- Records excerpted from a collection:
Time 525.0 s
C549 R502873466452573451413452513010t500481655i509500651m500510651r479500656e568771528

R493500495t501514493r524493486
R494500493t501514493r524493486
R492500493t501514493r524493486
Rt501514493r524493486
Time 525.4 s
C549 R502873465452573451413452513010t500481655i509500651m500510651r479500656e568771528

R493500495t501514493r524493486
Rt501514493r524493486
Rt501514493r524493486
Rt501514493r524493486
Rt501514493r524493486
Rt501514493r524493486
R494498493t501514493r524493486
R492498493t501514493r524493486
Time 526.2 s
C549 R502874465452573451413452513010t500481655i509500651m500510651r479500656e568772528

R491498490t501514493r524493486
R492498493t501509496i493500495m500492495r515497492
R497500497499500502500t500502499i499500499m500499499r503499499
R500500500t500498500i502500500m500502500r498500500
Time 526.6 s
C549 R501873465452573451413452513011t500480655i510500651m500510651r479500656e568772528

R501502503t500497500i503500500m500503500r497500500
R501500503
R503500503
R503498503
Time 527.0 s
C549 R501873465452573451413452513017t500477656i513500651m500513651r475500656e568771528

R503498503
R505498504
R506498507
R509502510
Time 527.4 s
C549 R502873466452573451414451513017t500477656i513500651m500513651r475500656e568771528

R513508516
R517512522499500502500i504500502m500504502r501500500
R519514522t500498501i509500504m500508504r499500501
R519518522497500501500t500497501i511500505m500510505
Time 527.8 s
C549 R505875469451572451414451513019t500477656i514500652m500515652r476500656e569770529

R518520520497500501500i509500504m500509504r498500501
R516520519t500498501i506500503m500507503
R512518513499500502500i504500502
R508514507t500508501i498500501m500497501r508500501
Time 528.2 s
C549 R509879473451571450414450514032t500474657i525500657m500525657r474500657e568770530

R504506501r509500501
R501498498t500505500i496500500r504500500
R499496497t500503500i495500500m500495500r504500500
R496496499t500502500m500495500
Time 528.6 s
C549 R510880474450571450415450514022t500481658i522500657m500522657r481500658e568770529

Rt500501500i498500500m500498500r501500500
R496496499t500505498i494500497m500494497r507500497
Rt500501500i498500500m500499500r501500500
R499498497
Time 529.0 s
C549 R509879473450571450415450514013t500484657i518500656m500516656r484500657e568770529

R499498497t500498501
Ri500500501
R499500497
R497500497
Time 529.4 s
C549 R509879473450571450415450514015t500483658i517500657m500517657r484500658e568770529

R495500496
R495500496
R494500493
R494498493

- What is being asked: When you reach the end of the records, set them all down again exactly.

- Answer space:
Time 525.0 s
C549 R502873466452573451413452513010t500481655i509500651m500510651r479500656e568771528

R493500495t501514493r524493486
R494500493t501514493r524493486
R492500493t501514493r524493486
Rt501514493r524493486
Time 525.4 s
C549 R502873465452573451413452513010t500481655i509500651m500510651r479500656e568771528

R493500495t501514493r524493486
Rt501514493r524493486
Rt501514493r524493486
Rt501514493r524493486
Rt501514493r524493486
Rt501514493r524493486
R494498493t501514493r524493486
R492498493t501514493r524493486
Time 526.2 s
C549 R502874465452573451413452513010t500481655i509500651m500510651r479500656e568772528

R491498490t501514493r524493486
R492498493t501509496i493500495m500492495r515497492
R497500497499500502500t500502499i499500499m500499499r503499499
R500500500t500498500i502500500m500502500r498500500
Time 526.6 s
C549 R501873465452573451413452513011t500480655i510500651m500510651r479500656e568772528

R501502503t500497500i503500500m500503500r497500500
R501500503
R503500503
R503498503
Time 527.0 s
C549 R501873465452573451413452513017t500477656i513500651m500513651r475500656e568771528

R503498503
R505498504
R506498507
R509502510
Time 527.4 s
C549 R502873466452573451414451513017t500477656i513500651m500513651r475500656e568771528

R513508516
R517512522499500502500i504500502m500504502r501500500
R519514522t500498501i509500504m500508504r499500501
R519518522497500501500t500497501i511500505m500510505
Time 527.8 s
C549 R505875469451572451414451513019t500477656i514500652m500515652r476500656e569770529

R518520520497500501500i509500504m500509504r498500501
R516520519t500498501i506500503m500507503
R512518513499500502500i504500502
R508514507t500508501i498500501m500497501r508500501
Time 528.2 s
C549 R509879473451571450414450514032t500474657i525500657m500525657r474500657e568770530

R504506501r509500501
R501498498t500505500i496500500r504500500
R499496497t500503500i495500500m500495500r504500500
R496496499t500502500m500495500
Time 528.6 s
C549 R510880474450571450415450514022t500481658i522500657m500522657r481500658e568770529

Rt500501500i498500500m500498500r501500500
R496496499t500505498i494500497m500494497r507500497
Rt500501500i498500500m500499500r501500500
R499498497
Time 529.0 s
C549 R509879473450571450415450514013t500484657i518500656m500516656r484500657e568770529

R499498497t500498501
Ri500500501
R499500497
R497500497
Time 529.4 s
C549 R509879473450571450415450514015t500483658i517500657m500517657r484500658e568770529

R495500496
R495500496
R494500493
R494498493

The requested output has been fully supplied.